Happiest Health looks at the benefits of having a strong peer support group and how to be that supportive peer
Representational image | Shutterstock

Apart from taking care of scores and submissions, students are now realising the importance of tending to their emotional and mental well-being as well which extends beyond hanging out with their study buddies. Although universities are designed to exact the best performance from students, they often miss out on catering to their emotional needs. Despite clubs and associations, many students do not have access to safe and non-judgemental spaces.

“Academic rigour at educational institutions should not be based on competition alone, instead have avenues for creative spaces such as college clubs for the youth to engage, share and vent,” says Goa-based academician and counselling psychologist Dr Kshipra Vora.

Peers as well-being warriors

Peer support is a blanket term used for varied interventions like peer social groups, mentoring, active listening, buddy system, and others that are beneficial to the mental well-being of students. Highlighting the need for such groups, Bengaluru-based social work academician from St. Joseph’s College, Dr S. Rama Gokula Krishnan, says, “It must be kept in mind that students walk into colleges from different parts of the country, are away from their parents and friends. This lack of support structure at a foreign land can ring in loneliness.”

Even though counsellors are there in schools and colleges, students are not comfortable sharing issues with them on a one-on-one basis, says counselling psychologist Arva Dilavar. “They’d rather prefer sharing with friends.
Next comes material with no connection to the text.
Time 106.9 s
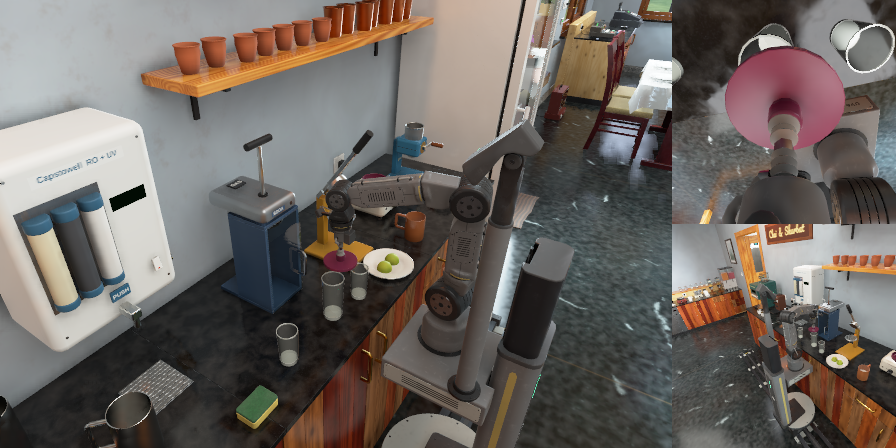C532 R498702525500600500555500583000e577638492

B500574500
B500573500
And, this is where peer support comes in. Their need of being heard is fulfilled,” Dilavar adds.

On how to be an emotionally supportive peer

The benefits of being that emotionally available and supportive peer help students openly talk about their issues and openly accept suggestions on how to cope with certain situations. Neha Cadabam, a psychologist in Bengaluru, lists out a few simple and effective ways to be an emotionally supportive peer. “Asking your peers regularly whether they are doing fine can go a long way in helping someone open up. They should also try to identify any changes in a student’s behavioural patterns that may be a red flag indicating emotional distress.”

College students should be acquainted with emotional first-aid training so that they can help each other get through an emotionally draining period (Especially during examinations or project/thesis submissions). “This first-aid training will help them not only know what to say and what to do but also what not to say and do,” says Cadabam.
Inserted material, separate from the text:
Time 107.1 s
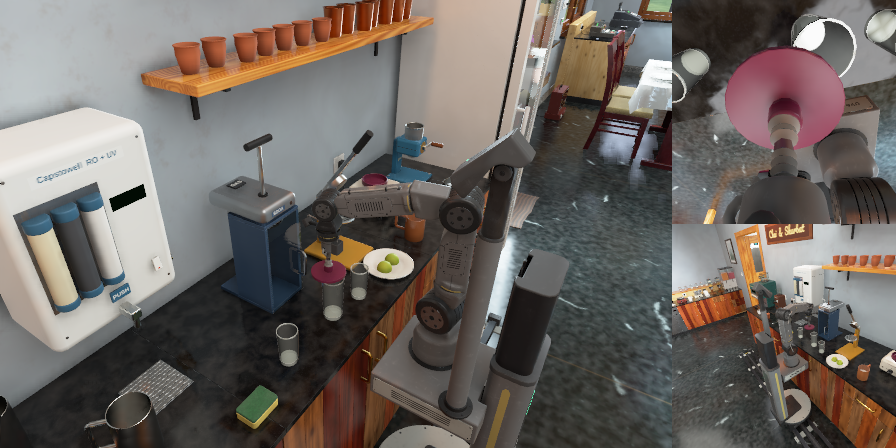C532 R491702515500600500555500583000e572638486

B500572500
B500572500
Benefits of peer support groups

  • Peer support groups are essential for the youth, especially for students who are not good at sharing and expressing their emotions with teachers and parents.
  • They serve as an emotional backbone for students at schools and colleges by providing them with rich lived experiences of their peers.
  • Such groups tend to serve as invaluable assets, acting as an informal support system for the youth and ensuring their holistic mental well-being.
  • Peers play an excellent role in guiding and suggesting from their own individual experiences about ways of coping.
  • They are also not viewed as a person from another generation who may not be able to relate to the problem. And because of this peer support is received better by students.
  • Peer support can be introduced formally as peer support groups. This helps break the stigma about opening up about the issues and challenges that peers of similar age groups go through.
  • Helps initiate strong mentor and mentee relationships because of the age group.